The New Yorker critic David Denby kicks off this collection of reviews and think pieces with a previously unpublished piece, "Conglomerate Aesthetics," which builds a fairly damning case that spatial integrity, continuity editing, and narrative causality are going the way of the dinosaur in modern studio-made pictures. Sometimes he veers too far into cranky-old-man territory – but it's not off the lawn he wants a younger generation to gravitate, it's back into the movie theatre for that essential big-screen experience.

The Richard Burton Diaries

by Richard Burton
Yale University Press, 704 pp., $35

This is no celebrity gawk: Yes, master thespian Burton had thoughts on his two-time wife Elizabeth Taylor's famous rack and wasn't averse to putting them down for posterity, but that's elevated by Burton's witty way with language and his unsparing account of his relationship with Liz, fame, and alcohol.

Conversations With James Gray

edited by Jordan Mintzer
Synecdoche Books, 240 pp., 59 euros (includes shipping)

Got deep pockets and a yen for one of American cinema's most underrated practitioners? Leave it to the French to produce the first monograph devoted to the writer/director of The Yards and We Own the Night. Bilingual and packed with interviews with Gray and his creative collaborators (including Harris Savides, Mark Wahlberg, and Matt Reeves), the book is purchasable from the publisher via PayPal.

If You Like the Terminator ...

by Scott Von Doviak
Limelight Editions, 213 pp., $14.99 (paper)

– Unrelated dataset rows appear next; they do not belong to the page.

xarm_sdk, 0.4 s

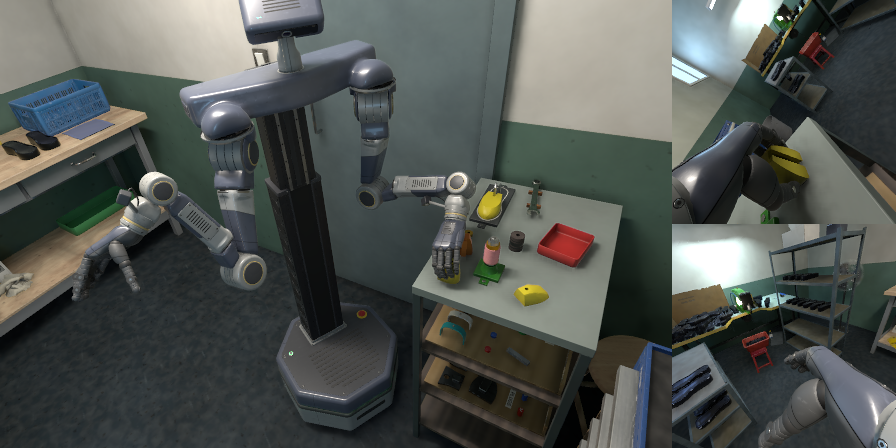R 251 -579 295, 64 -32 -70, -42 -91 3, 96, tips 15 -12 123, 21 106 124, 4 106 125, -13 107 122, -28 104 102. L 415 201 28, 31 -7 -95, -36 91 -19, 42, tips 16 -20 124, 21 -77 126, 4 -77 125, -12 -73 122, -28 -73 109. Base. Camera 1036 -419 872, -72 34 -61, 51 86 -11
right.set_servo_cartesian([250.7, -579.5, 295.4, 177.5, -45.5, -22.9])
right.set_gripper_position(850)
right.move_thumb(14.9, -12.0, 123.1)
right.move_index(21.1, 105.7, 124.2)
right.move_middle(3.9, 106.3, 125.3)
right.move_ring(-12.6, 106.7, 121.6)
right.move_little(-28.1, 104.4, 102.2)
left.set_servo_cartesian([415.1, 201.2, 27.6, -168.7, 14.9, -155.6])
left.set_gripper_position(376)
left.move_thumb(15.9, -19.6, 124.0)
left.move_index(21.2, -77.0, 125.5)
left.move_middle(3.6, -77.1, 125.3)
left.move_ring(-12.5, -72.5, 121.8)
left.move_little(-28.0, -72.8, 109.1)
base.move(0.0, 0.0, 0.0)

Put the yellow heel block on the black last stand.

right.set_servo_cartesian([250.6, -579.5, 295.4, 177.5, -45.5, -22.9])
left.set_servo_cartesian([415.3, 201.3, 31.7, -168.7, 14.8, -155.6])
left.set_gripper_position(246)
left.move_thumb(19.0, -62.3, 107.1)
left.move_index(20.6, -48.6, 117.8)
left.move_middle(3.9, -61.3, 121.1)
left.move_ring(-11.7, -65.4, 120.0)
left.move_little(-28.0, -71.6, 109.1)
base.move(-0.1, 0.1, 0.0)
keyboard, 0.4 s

Sure, you could just rely on Amazon or Netflix to crunch some numbers and cough up recommendations for you, but wouldn't you prefer the human touch? Local author Scott Von Doviak goes old-school by breaking down discrete elements of The Terminator – tech noir, evil cyborgs, time travel – and suggesting related further viewing, from Robot Holocaust to La Jetée.